Application of “Travelling Salesman Problem” in Dynamic Programming for Efficient and Cost Effective Route Design for Distribution

Case of Chifles Distribution of ORFI Company, Ecuador

Authors

  • Moisés Filiberto Mora Murillo
  • Walter Alfredo Mora Murillo
  • Manuel Alejandro Cuenca Bermeo
  • Luis Xavier Orbea Hinojosa
  • Andrea Silvana Morejón Ruiz
  • Digvijay Pandey IET Lucknow India
  • Binay K Pandey

Keywords:

Symmetric Travelling Salesman Problem, Dynamic Programming, Deductive analysis, Distribution, Symmetric distance matrices.

Abstract

Purpose: The present study is designed to optimize a route for the distribution of chifles of the ORFI Company in school bars within the Río Verde parish of the Santo Domingo City, Republic of Ecuador.

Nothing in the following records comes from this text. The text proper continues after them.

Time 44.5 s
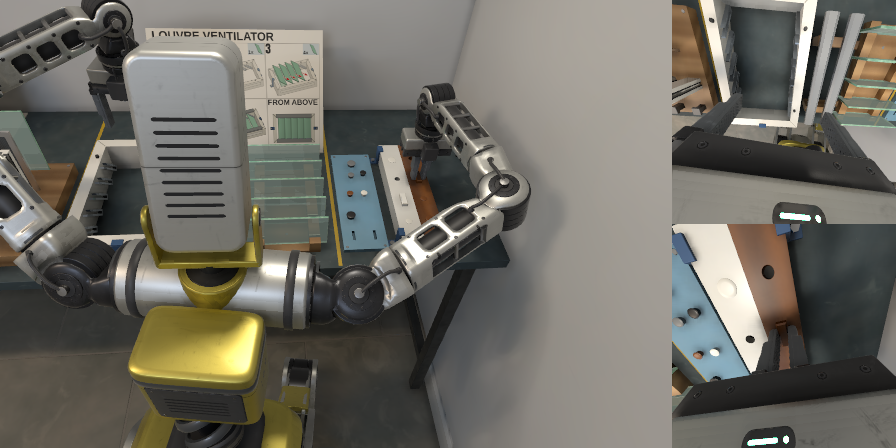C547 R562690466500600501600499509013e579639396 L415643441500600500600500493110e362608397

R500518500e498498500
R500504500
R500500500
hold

Methodology: Time and distance data were collected regarding the route of the vendors, then distance matrices were developed between distribution points, and a graph was designed to find the best route using the Bellman-Hell-Karp algorithm.

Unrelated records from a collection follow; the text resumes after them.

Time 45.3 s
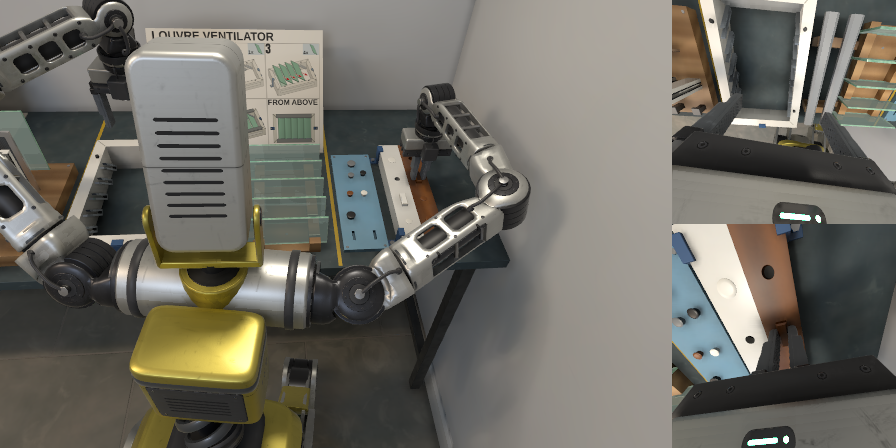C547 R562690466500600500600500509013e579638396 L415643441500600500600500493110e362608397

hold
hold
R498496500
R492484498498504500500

Results: The sector graph had 46 nodes and the optimal route was found by applying dynamic programming with the Held-Karp mathematical algorithm, the optimal route for the ORFI company chifles distribution is: 1-2-3-4-5-8-7-6-10-9-12-11-13-14-15-16-18-17-19-20-21-22-23-24-25-26-31-27-28-29-30-32-33-34-38-35-36-37-39-40-41-42-43-44-45-46-1, with 23089 meters of distance, optimizing in travel time 15% and travel distance 11%.

Implications: The application of the findings is expected to reduce the cost and time of distribution expended by the OFRI Company. Similar approaches also can be applied by other companies operating in the city.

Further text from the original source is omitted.